Outra questão trabalhada no livro é a sistematização da diferenciação, lembrando que é essencial que existam regras de funcionamento negociadas com os alunos e um mínimo de disciplina para que todos compreendam a finalidade do sistema e passem a acreditar nele. A avaliação tradicional é discutida, quando o autor questiona se os alunos que não passam pela avaliação tradicional na fase escolar, ao deparar-se com uma avaliação seletiva para disputar com àqueles que estão habituados ao sistema sentiriam dificuldades ou se seriam autônomos e preparados o suficiente para enfrentar diversas situações que se apresentem sem dificuldade.

Por fim, Perrenoud lembra que a diferenciação não precisa ser pensada como uma coisa acabada, mas como uma construção que deverá ser continuamente construída em razão da complexidade e diversidade de situações.

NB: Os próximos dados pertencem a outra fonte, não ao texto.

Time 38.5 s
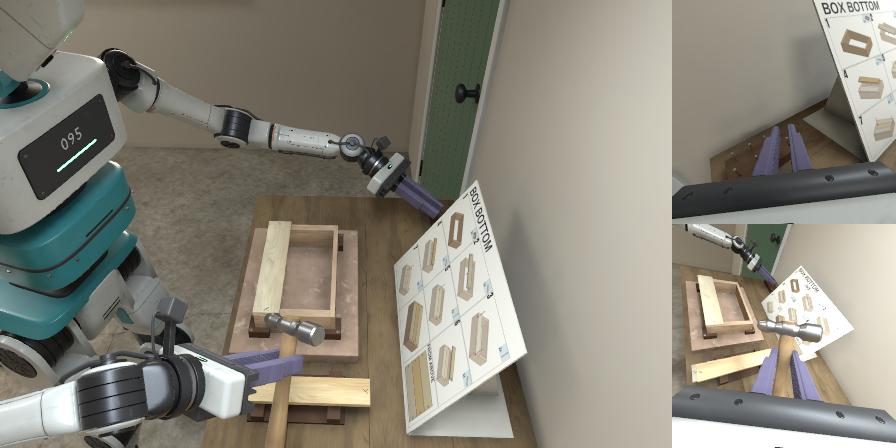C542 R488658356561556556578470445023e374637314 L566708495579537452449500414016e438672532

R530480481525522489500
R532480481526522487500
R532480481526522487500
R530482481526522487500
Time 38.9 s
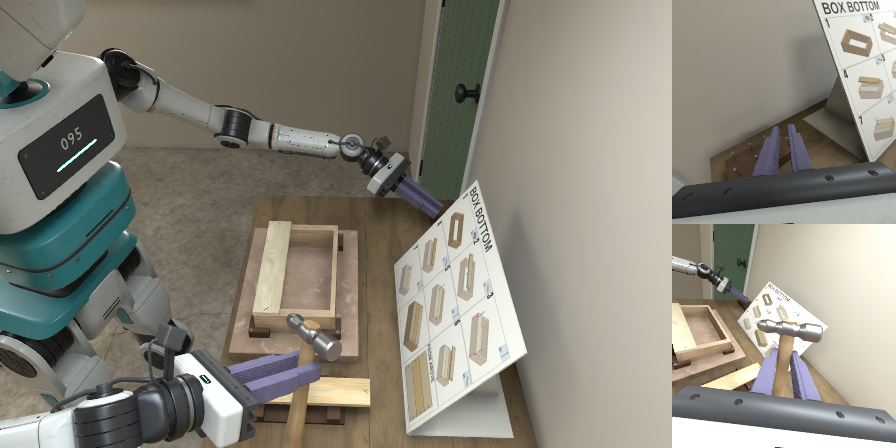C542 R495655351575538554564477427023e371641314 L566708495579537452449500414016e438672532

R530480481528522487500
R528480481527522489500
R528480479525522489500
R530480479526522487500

Fazendo uma breve apreciação da obra, pode-se dizer que se trata de uma abordagem bastante completa da problemática da pedagogia diferenciada como enfrentamento do fracasso escolar. A complexidade do tema traz consigo diferentes perspectivas, que são discutidas de modo claro e coeso. Considero a obra essencial como referencial teórico para quem trabalha com questões voltadas à educação. Os temas discutidos trouxeram-me uma nova roupagem ao entendimento que tinha acerca do assunto, possibilitando um aprofundamento das ideias prévias ao fomentar um novo olhar à antiga questão.